I sent my 5-year-old to kindergarten in a brewery tee-shirt… (BY ACCIDENT)
Poor guy, look how cute he is.
Anyways, the teachers did not think it was funny. They didn’t write him up, but they did send a note home, citing the code of conduct.
I take 100% responsibility for this and guess I need to pay more attention to what my children wear as we wade through the morning bustle of making it to the bus.
And to the teachers, they are just following the rules, earning their keep, I get it.
Speaking of earnings, I haven’t written about earnings of a brewery in quite a while.
Most of you have heard of the acronym EBITDA (earnings before interest, taxes, depreciation, and amortization).
We track EBITDA for our customers because it is a validation test to see how much cash the business is retaining.
The more pricing flexibility a business has, the better the EBITDA. I mean, who doesn’t want real time pricing flexibility?
Taproom models (DTC) have pricing flexibility. Meaning they can raise and lower prices as they want to. This has been especially useful in the past five years while the cost of everything has increased.
Wholesale heavy breweries do not share in the same fortune. Their pricing is tied to a market… the whole craft beverage market. So if the cost of ingredients and packaging has gone up 15%, per year, over the past five years…
Let me hear from all my wholesale breweries, have you increased the price 15% per year for the past five years?
This is why I get so pissed off when a craft brewery thinks they can create a cute lager and compete with price on the grocery store shelves. 12-packs, 18-packs, please… stop now.
Back to earnings.
Wholesale, what’s your plan?
If you can’t be nimble on pricing, and you can’t increase volume by 20x, then what do you do to stay in the game?

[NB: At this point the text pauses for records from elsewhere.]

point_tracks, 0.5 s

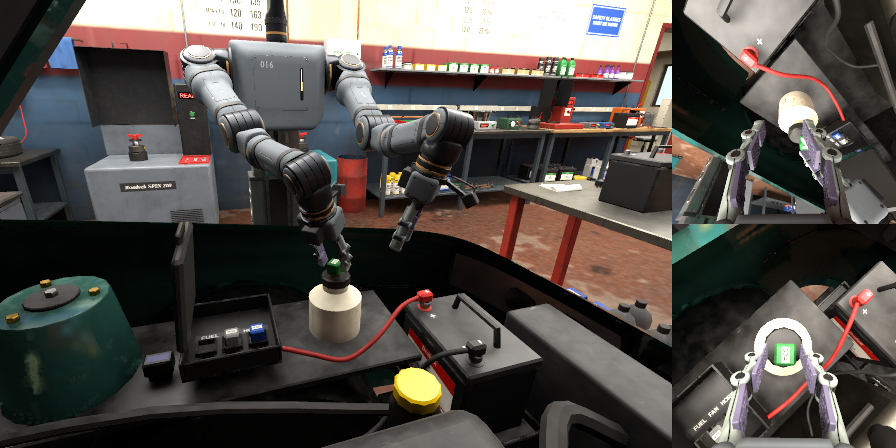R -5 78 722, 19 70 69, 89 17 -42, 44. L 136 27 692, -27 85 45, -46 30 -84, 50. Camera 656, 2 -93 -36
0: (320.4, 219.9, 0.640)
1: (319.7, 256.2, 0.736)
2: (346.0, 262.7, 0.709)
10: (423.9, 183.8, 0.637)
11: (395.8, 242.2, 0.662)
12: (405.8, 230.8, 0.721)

All of our research leads back to one thing:
Controlling general and administrative expenses.
We looked at 15 breweries, all wholesale dominant, and noticed that these businesses can maintain solid EBITDA if they have their G&A expenses in check.
Wholesale dominant breweries are defined by >80% of their revenue coming from wholesale sales. Breweries in this category should land between 1%-5% in EBITDA as a percentage of gross receipts at the end of the year.
Let this all sink in for a minute.
How does this look in practice?
If a brewery produces 5,500 bbl per year, 90% is sold through wholesale. $350 per bbl would put them around $1.7m in gross receipts, add in taproom, and total receipts should be around $2.2m. If the brewery is shooting for 3% earnings, this brewery would keep just under $70,000 for the year.